Here’s how it all fits together, in the case of “cat generation”:
- The generator network takes in a random noise vector, and transforms it into a candidate cat image.
- The discriminator network is fed both generated images and real images.
- The discriminator is trained to differentiate generated cats from real cats.
- The generator tries to maximize how much it fools the discriminator.
And voila! GANs.
Excitingly, GANs can work very well, with no hand-engineered features. However, it’s important to note that training can be finicky, and selecting the right hyper-parameters is difficult. Sometimes your discriminator will get too good (and the generator won’t learn), and sometimes your generator will learn to only generate a single cat (mode collapse).
However, GAN-approaches have proved wildly successful, from image editing to face generation and style transfer. GANs have also been used to generate additional samples to augment existing datasets, including in medical domains.

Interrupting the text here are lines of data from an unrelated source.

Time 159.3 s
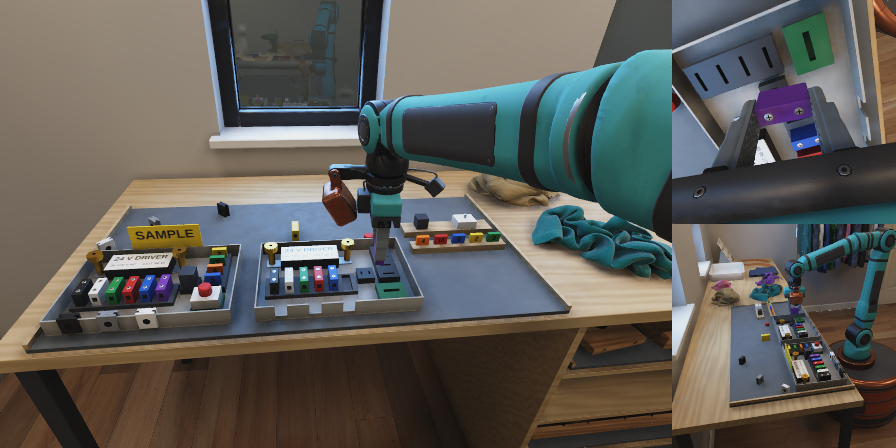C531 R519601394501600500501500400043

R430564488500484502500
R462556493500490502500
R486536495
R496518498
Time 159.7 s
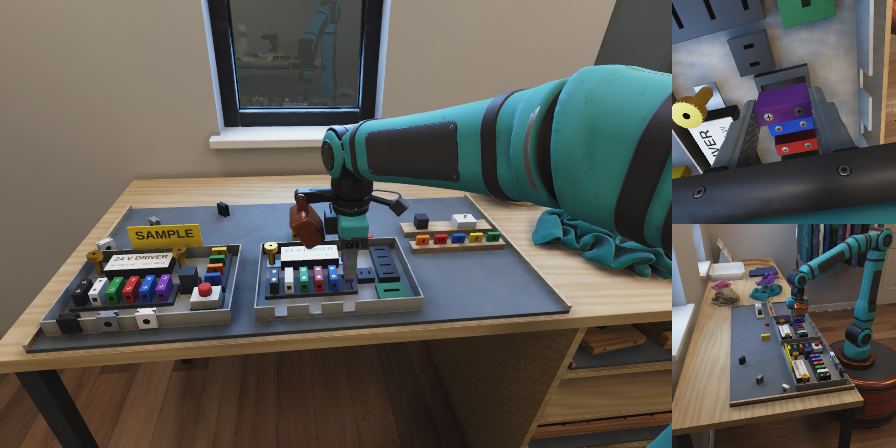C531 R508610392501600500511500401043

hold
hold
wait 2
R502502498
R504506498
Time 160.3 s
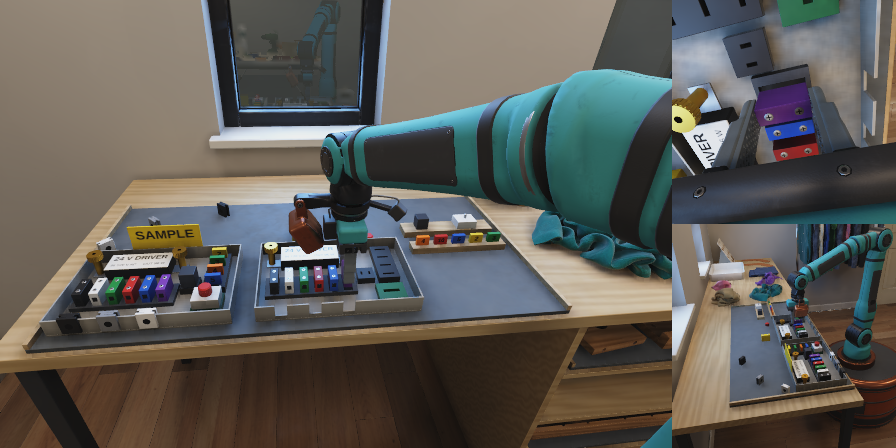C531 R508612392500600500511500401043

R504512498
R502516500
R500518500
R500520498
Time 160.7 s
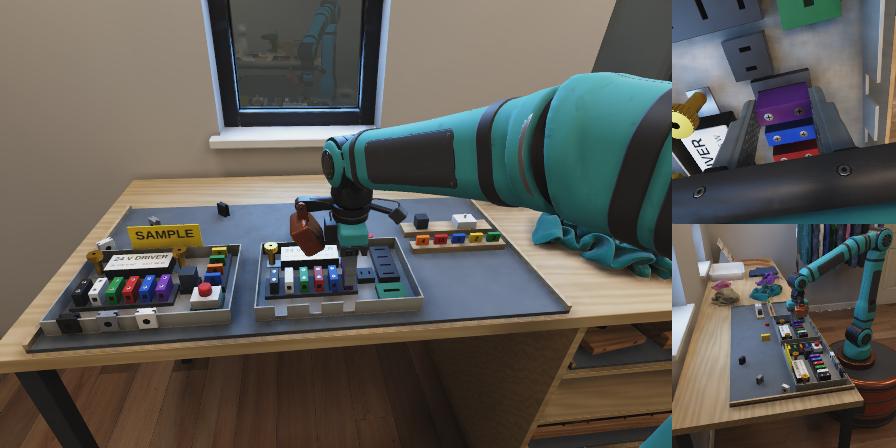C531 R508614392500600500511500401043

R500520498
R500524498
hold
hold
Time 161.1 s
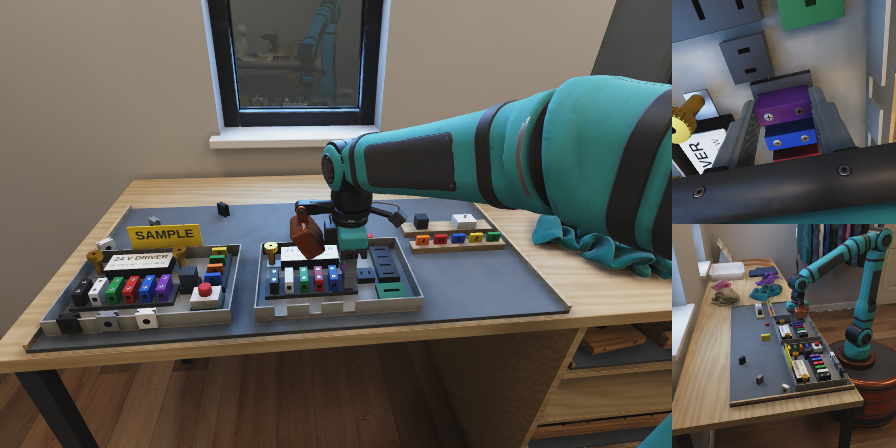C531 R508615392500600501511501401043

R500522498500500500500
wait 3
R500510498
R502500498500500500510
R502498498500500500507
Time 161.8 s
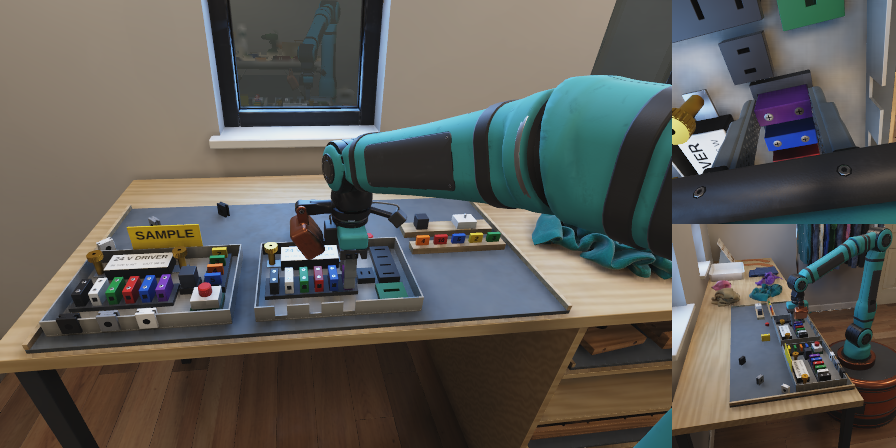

Yet, GANs also introduce several ethical challenges. First, they have more sinister applications. Researchers have used GANs to generate seemingly genuine footage and audio of politicians, stoking fears that GANs offer dangerous tools for production of fake news content: so called Deep Fakes.
There are other, less explicit dangers to GANs. Because generators are training to replicate existing data, they can reproduce, or exacerbate biases in those data sets. For example, researchers found that Snapchat’s GAN-based filters, trained on imbalanced data, regularly whiten the skin of users.
In sum, GANs are representative of both the power and perils of neural networks. As deep learning practitioners, we should not only appreciate the utility of our models, but also be wary of the implications of our work.
In this article, we have discussed how neural networks are applied to hard classification and prediction problems, tasks involving sequential data, unsupervised anomaly detection, reinforcement learning, and GANs.
These applications represent just a sampling of the ever-developing, vibrant field of deep learning.